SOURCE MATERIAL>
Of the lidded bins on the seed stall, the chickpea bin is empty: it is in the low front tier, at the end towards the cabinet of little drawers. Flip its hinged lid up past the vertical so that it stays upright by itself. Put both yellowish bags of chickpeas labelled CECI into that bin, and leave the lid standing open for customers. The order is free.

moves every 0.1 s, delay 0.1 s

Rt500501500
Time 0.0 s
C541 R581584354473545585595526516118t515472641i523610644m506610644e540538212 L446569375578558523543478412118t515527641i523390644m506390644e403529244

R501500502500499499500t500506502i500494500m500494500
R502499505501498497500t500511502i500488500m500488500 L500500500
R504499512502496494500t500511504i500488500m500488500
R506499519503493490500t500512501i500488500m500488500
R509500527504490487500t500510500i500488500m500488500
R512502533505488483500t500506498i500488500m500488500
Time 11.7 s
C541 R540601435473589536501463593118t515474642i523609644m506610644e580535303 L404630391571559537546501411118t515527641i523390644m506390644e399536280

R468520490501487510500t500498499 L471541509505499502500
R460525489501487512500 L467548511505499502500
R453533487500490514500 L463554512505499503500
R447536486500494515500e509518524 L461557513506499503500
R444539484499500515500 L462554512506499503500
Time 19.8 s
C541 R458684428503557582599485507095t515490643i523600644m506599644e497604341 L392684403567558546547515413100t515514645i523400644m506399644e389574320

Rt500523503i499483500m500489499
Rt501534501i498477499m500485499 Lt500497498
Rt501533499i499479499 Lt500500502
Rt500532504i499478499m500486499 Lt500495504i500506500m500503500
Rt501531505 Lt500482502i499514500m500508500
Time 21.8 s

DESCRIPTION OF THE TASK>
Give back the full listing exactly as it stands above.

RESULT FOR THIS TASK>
Of the lidded bins on the seed stall, the chickpea bin is empty: it is in the low front tier, at the end towards the cabinet of little drawers. Flip its hinged lid up past the vertical so that it stays upright by itself. Put both yellowish bags of chickpeas labelled CECI into that bin, and leave the lid standing open for customers. The order is free.

moves every 0.1 s, delay 0.1 s

Rt500501500
Time 0.0 s
C541 R581584354473545585595526516118t515472641i523610644m506610644e540538212 L446569375578558523543478412118t515527641i523390644m506390644e403529244

R501500502500499499500t500506502i500494500m500494500
R502499505501498497500t500511502i500488500m500488500 L500500500
R504499512502496494500t500511504i500488500m500488500
R506499519503493490500t500512501i500488500m500488500
R509500527504490487500t500510500i500488500m500488500
R512502533505488483500t500506498i500488500m500488500
Time 11.7 s
C541 R540601435473589536501463593118t515474642i523609644m506610644e580535303 L404630391571559537546501411118t515527641i523390644m506390644e399536280

R468520490501487510500t500498499 L471541509505499502500
R460525489501487512500 L467548511505499502500
R453533487500490514500 L463554512505499503500
R447536486500494515500e509518524 L461557513506499503500
R444539484499500515500 L462554512506499503500
Time 19.8 s
C541 R458684428503557582599485507095t515490643i523600644m506599644e497604341 L392684403567558546547515413100t515514645i523400644m506399644e389574320

Rt500523503i499483500m500489499
Rt501534501i498477499m500485499 Lt500497498
Rt501533499i499479499 Lt500500502
Rt500532504i499478499m500486499 Lt500495504i500506500m500503500
Rt501531505 Lt500482502i499514500m500508500
Time 21.8 s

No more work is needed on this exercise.